Three-year-old Kristyanna Cowan died and her 10-year-old sister, Brittney Bergeron, was left paralyzed in the attack in a trailer at the CasaBlanca hotel-casino recreational vehicle park where they lived with Bergeron and Schmidt.
"Involving us, there was no drugs," Schmidt, 33, said in an interview Friday at a motor home loaned to the couple while they maintain a vigil for Brittney Bergeron at University Medical Center in Las Vegas.
Bergeron, who on Thursday tearfully called the attack an attempted robbery, called again Friday for the death penalty for those responsible. She refused to answer questions about the motive for the attack.
"He left us in the casino and went down to my home to murder my children," Bergeron said. "My daughter opened the door. He said her mommy was hurt and he was taking her to her, and they stabbed them."
Bergeron said 10-year-old Brittney's spinal cord was severed and she is paralyzed from the waist down. She remains in serious condition, hospital spokesman Rick Plummer said.
Szalay and Hafen said investigators were reviewing casino security tapes after Maestas claimed he paid Tamara Bergeron for what he thought was methamphetamine, and later confronted Schmidt when he discovered it was salt.
"There was a pushing match. A slap and a shove," Hafen said. "A security guard escorted Maestas out of the building. Shortly after that, the stabbing happened."
Schmidt confirmed that he scuffled with Maestas before a casino security guard intervened.
"He hit me in the head and said, 'You're lucky I don't slit your throat right here,"' Schmidt said.
He said Maestas had seen another woman repay money she owed Bergeron, and said Maestas stole money from the trailer after stabbing the girls.
Bergeron called the attack "violent, premeditated murder and attempted murder."
Mesquite and Nevada state investigators have recovered knives from an abandoned gas station in Fillmore, Utah, and found blood evidence in a shower and on towels at a Mesquite residence.
Hafen said authorities planned to look at what he called "the whole environment that the children were in."
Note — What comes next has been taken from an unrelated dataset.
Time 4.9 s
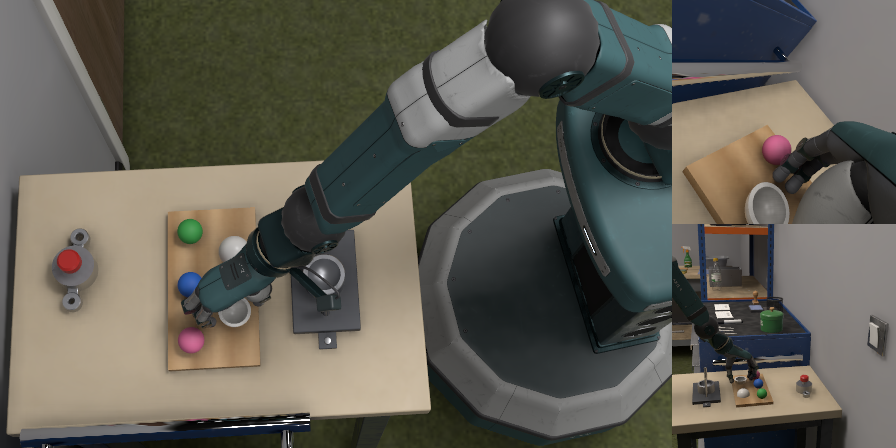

Szalay said Bergeron and Schmidt could face charges including child endangerment or neglect for leaving the children alone, or could be charged under a state "turkey law" making it a crime to misrepresent and sell a substance as an illegal drug.
"There's always the possibility that other charges could be filed against other people," the deputy police chief said.
Bergeron said she was laid off recently after working three months at the CasaBlanca casino. Schmidt said he is an out-of-work truck driver.
They said they left the girls sleeping in the trailer for 25 minutes to get something to eat in the casino, and said they played a slot machine while their food was prepared.
"We were going to be right back," Bergeron said. "We were 50 yards from the trailer."